Morgan shares with us how the CEO of Convert.com decided to implement holacracy in the equation "Dennis is a reformed micro-manager, he tells a story of how he was contacted on a Friday night at like 9 or 10 pm by someone asking for approval to buy a piece of software that costs like 30 bucks or something... He kind of got hit right in the face. Like, I'm the CEO of the company, why are people asking me for this kind of permission? This is so wrong... He had become the boss that he never wanted to work for. And he couldn't believe that all these kinds of blockers and impediments were there and I guess this level of micromanagement that he kind of put in place and then facilitated was kind of turning against him."

It's not something that requires a radical change of perspective, both for managers and employees. It does take work for sure, but according to Morgan it’s been an excellent tradeoff - “...And you know, it's been very successful for us in terms of allowing us to grow and scale the business and attract talent too, I think it's a win all around.”

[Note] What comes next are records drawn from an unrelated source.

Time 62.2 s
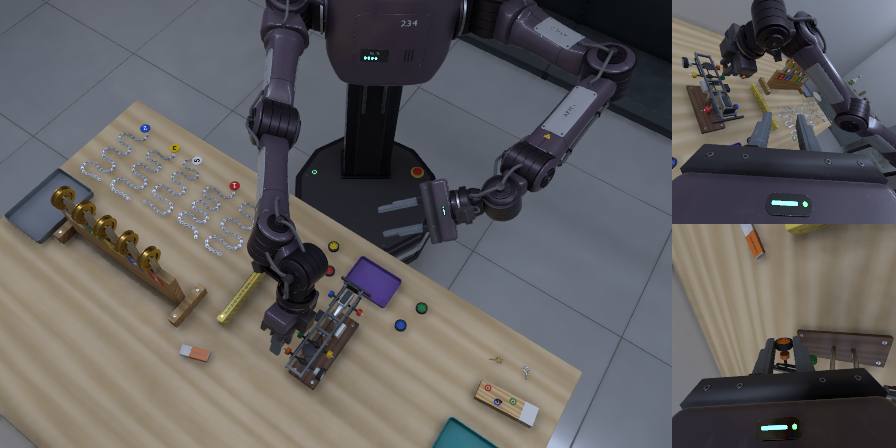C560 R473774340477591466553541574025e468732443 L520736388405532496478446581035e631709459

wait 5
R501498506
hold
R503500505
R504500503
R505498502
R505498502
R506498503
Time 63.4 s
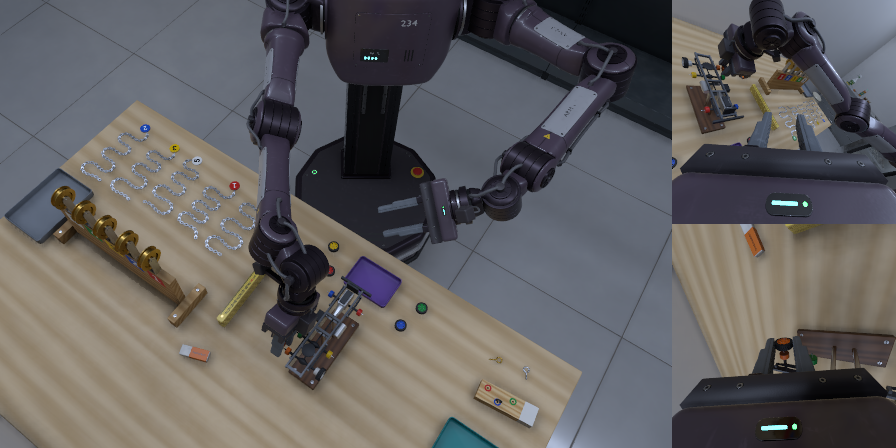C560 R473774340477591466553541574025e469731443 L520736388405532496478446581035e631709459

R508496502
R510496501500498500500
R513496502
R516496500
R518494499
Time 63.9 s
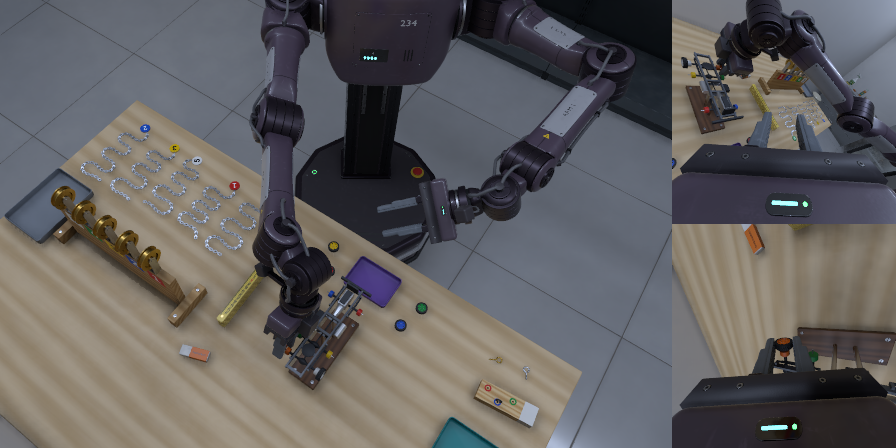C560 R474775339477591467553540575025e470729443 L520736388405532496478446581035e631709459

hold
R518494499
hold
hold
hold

Trust Within a Holacratic Model 


Holacracy, however, critically requires a disciplined and truthful mindset among employees and teams to work properly, for Morgan this is why some companies fail to implement this model, “...the reality is, is that if you're lousy at time management and self-discipline to begin with, you're going to be an even worse remote working, it's just gonna bring out the worst traits that you have in terms of your professional or even your personal capabilities. It's not a band-aid to making work great or easier.”She then adds, “...you have to have a certain mindset, you have to hire the right way. You have to have processes and processes in place and things like that. It's not something that you just wake up one day and decide, oh, I'm going to do this and I don't need to do any work to make it happen. It does take work for sure. But I think that’s the nature of remote working, I see these tools and I'm sure that you have consulted with organizations who do this to you know, they have like a screen recording and they have timesheets and all this kind of things. And it's like, Where's the trust?”.


“We still need to have good bosses and companies that treat workers with respect and I will say that one of the things that we do is to still hire freelancers on a project basis. And so one of the platforms that we use is Upwork. And when we have any Freelancer we hire, we have them turn the time tracking off the screen share time tracking on their computer off. And it takes trust from them because there are some ramifications on their end in terms of, you know, payment and things like this. But for us, it's like, I don't need to see what you're doing. And secondly, it's a privacy concern, right? That's being captured. And that could be customer information. It could be any number of things. And we'd actually don't want that being stored somewhere that we don't have control over. So it's twofold. And you know, people freelancers are generally not used to working like that. They're like, what, wait, you trust me to do this? Yeah. You have a five-star rating. You've earned $50,000 like yes, I trust you’ll come and do the work.”


Managing Holacracy Through Different Time Zones


Excellency knows no international boundaries, and so it’s very common to find incredible people that suit an available position and align well with your company’s culture and ethic. For Morgan this is especially interesting - “...one thing that I realized really early on is that your best talent and your best people can be anywhere. If it doesn't matter when the job gets done, it then doesn't matter where your people are located. Because we work asynchronously. So actually, what's really cool is when I'm sleeping, there are people getting things done. Right. And because we work on this holacracy framework, there's a lot of freedom to make decisions. So we don't make decisions by consensus. And there's no need to wait eight or 10 hours for someone to get up to get online.”


Holacracy plants a deep understanding of self-discipline from employees and trust from managers, but in the end, reaping its benefits can turn a traditional business into an extremely efficient enterprise no matter how complex its structure or how many teams are working on-site or abroad.